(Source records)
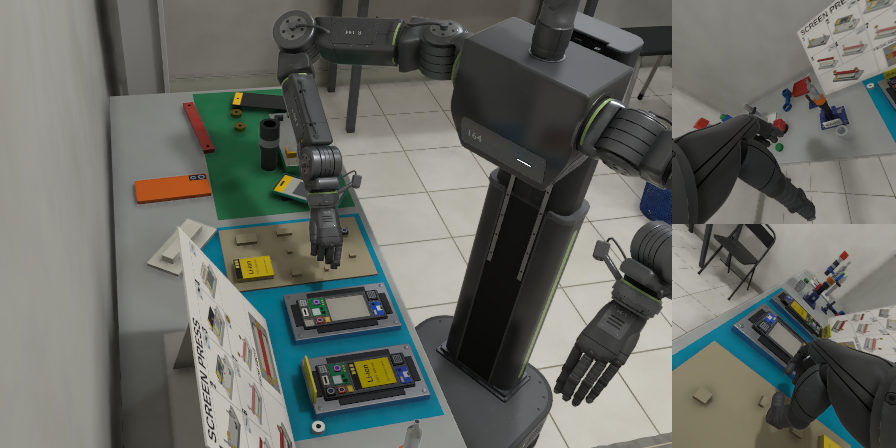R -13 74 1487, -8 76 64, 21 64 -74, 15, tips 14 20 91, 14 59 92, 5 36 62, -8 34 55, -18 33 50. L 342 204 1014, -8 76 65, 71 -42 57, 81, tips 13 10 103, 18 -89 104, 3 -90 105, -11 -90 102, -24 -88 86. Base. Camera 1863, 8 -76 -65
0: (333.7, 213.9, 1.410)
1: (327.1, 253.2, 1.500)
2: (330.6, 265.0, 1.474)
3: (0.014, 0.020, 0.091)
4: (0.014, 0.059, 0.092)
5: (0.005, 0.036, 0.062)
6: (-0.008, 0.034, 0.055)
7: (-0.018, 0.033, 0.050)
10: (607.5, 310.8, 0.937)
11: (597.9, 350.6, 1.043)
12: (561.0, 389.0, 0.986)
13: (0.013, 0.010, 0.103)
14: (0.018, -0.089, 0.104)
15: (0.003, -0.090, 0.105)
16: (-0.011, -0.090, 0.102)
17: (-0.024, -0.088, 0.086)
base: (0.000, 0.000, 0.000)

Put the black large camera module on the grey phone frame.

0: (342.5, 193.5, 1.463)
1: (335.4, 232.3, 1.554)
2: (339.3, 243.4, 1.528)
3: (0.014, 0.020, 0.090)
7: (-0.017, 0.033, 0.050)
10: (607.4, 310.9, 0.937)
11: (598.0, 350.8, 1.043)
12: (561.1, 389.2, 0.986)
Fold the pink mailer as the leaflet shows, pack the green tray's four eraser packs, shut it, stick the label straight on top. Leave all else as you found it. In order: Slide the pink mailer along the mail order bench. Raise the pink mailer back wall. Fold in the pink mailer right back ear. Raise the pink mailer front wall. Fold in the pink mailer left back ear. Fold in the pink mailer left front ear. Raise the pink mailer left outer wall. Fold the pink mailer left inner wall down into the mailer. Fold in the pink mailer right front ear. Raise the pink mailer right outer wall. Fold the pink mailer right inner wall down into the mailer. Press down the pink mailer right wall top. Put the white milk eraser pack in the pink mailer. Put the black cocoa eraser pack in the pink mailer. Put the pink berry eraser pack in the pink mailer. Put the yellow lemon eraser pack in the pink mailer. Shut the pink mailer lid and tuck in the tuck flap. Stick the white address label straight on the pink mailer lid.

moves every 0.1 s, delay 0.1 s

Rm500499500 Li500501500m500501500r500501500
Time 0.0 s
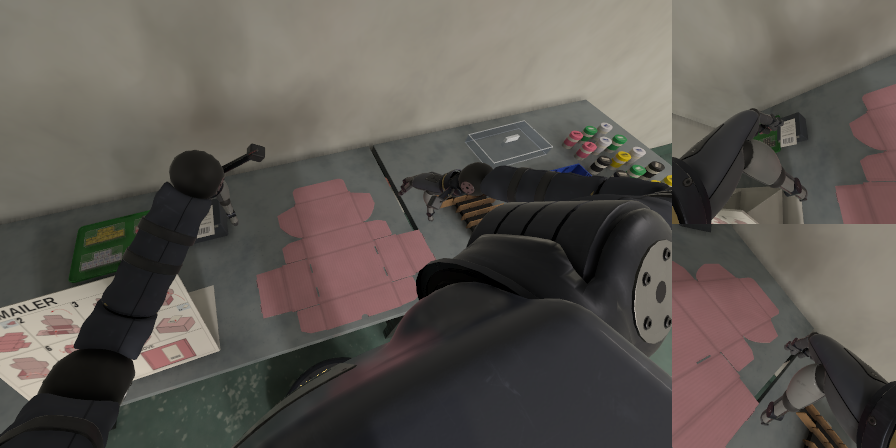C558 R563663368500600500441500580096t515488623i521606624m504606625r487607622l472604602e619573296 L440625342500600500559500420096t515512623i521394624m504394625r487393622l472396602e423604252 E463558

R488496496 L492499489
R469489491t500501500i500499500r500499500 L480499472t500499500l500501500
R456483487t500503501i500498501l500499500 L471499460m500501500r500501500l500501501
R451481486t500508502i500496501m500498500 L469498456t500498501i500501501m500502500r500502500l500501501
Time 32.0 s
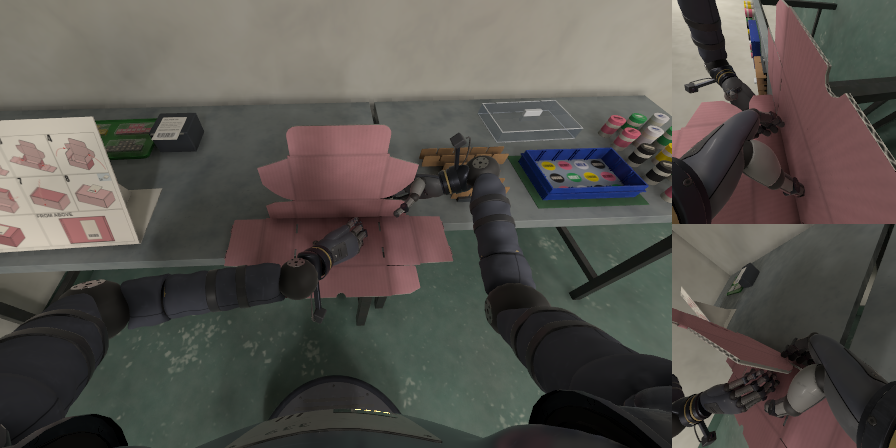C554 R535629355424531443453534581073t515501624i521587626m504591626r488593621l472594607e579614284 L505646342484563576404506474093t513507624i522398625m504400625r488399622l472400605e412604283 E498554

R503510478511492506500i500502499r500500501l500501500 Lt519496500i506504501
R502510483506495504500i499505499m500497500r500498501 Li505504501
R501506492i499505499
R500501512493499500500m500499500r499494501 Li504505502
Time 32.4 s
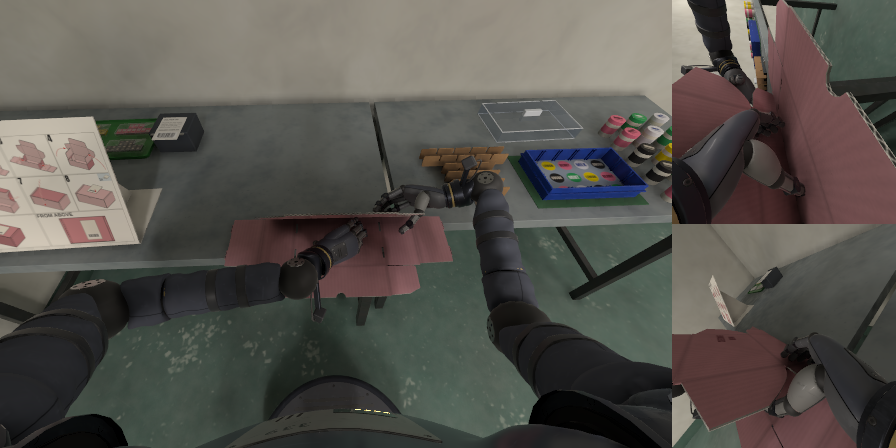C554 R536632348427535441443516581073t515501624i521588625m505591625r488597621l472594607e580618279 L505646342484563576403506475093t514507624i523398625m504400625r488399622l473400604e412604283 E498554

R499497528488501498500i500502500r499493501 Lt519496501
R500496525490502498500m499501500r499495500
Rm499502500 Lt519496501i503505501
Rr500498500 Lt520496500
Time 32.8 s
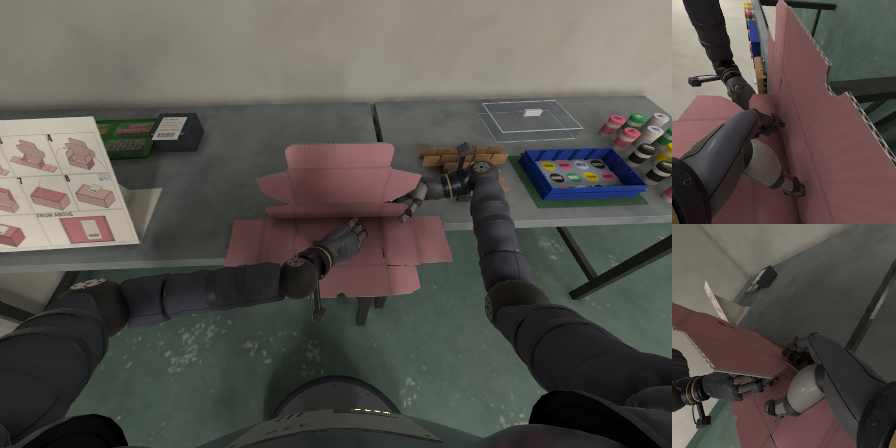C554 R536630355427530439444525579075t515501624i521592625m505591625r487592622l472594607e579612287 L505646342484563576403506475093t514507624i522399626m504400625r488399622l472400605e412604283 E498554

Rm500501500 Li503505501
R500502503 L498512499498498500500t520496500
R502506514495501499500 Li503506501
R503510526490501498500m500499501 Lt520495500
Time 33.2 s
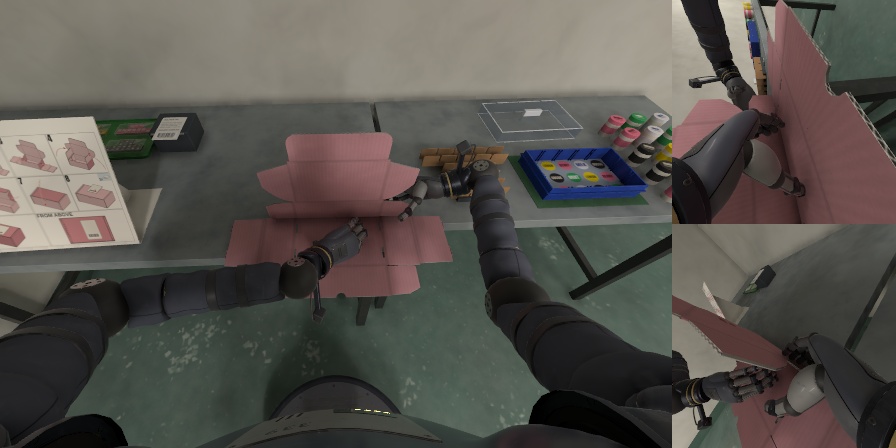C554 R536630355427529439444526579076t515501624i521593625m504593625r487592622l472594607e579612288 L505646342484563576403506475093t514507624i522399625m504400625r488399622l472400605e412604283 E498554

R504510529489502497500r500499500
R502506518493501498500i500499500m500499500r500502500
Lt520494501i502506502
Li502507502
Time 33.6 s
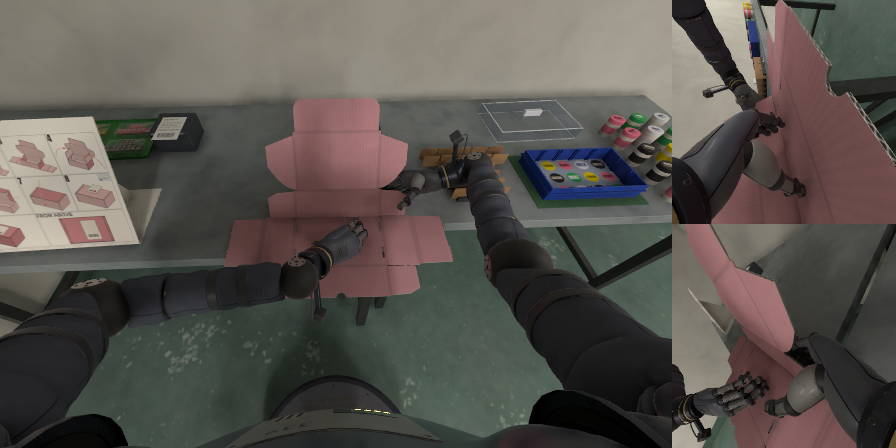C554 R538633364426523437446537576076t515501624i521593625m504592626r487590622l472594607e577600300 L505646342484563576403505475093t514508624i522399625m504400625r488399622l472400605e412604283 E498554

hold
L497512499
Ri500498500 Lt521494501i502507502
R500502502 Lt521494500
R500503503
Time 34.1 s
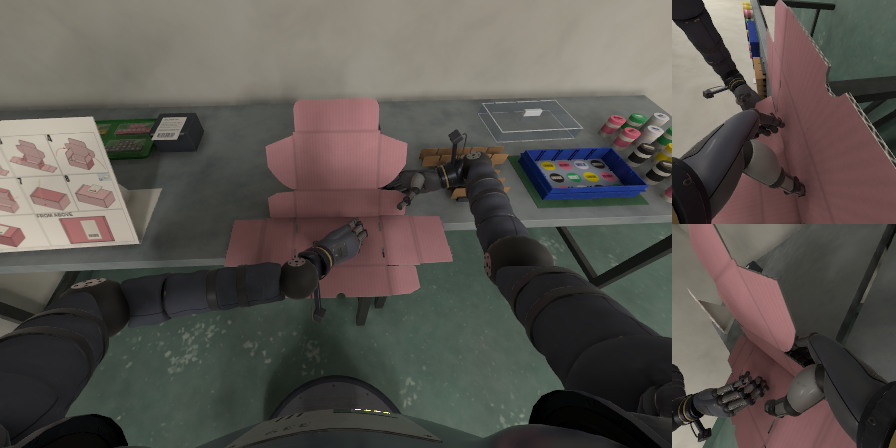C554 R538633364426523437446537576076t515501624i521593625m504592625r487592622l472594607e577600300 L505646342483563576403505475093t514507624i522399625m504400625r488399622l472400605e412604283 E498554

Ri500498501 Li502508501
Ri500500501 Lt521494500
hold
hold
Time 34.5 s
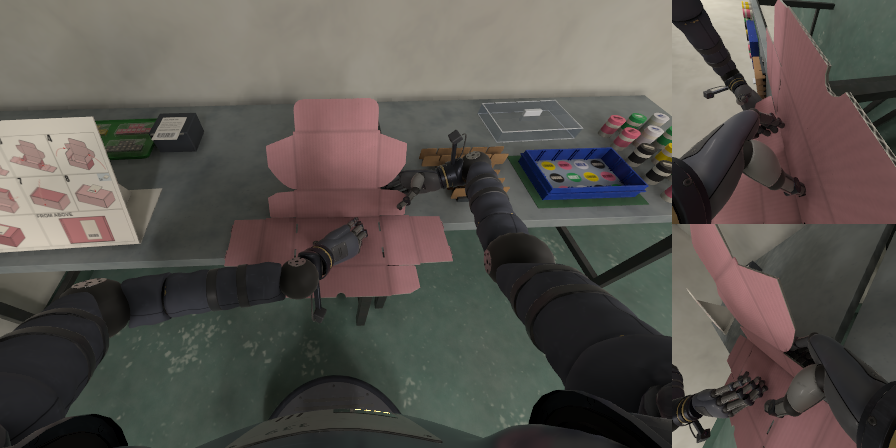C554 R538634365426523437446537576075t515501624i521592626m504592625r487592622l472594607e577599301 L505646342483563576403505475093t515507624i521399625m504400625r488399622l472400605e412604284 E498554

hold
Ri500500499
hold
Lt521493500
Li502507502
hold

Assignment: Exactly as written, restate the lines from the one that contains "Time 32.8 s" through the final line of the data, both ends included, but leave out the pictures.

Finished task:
Time 32.8 s
C554 R536630355427530439444525579075t515501624i521592625m505591625r487592622l472594607e579612287 L505646342484563576403506475093t514507624i522399626m504400625r488399622l472400605e412604283 E498554

Rm500501500 Li503505501
R500502503 L498512499498498500500t520496500
R502506514495501499500 Li503506501
R503510526490501498500m500499501 Lt520495500
Time 33.2 s
C554 R536630355427529439444526579076t515501624i521593625m504593625r487592622l472594607e579612288 L505646342484563576403506475093t514507624i522399625m504400625r488399622l472400605e412604283 E498554

R504510529489502497500r500499500
R502506518493501498500i500499500m500499500r500502500
Lt520494501i502506502
Li502507502
Time 33.6 s
C554 R538633364426523437446537576076t515501624i521593625m504592626r487590622l472594607e577600300 L505646342484563576403505475093t514508624i522399625m504400625r488399622l472400605e412604283 E498554

hold
L497512499
Ri500498500 Lt521494501i502507502
R500502502 Lt521494500
R500503503
Time 34.1 s
C554 R538633364426523437446537576076t515501624i521593625m504592625r487592622l472594607e577600300 L505646342483563576403505475093t514507624i522399625m504400625r488399622l472400605e412604283 E498554

Ri500498501 Li502508501
Ri500500501 Lt521494500
hold
hold
Time 34.5 s
C554 R538634365426523437446537576075t515501624i521592626m504592625r487592622l472594607e577599301 L505646342483563576403505475093t515507624i521399625m504400625r488399622l472400605e412604284 E498554

hold
Ri500500499
hold
Lt521493500
Li502507502
hold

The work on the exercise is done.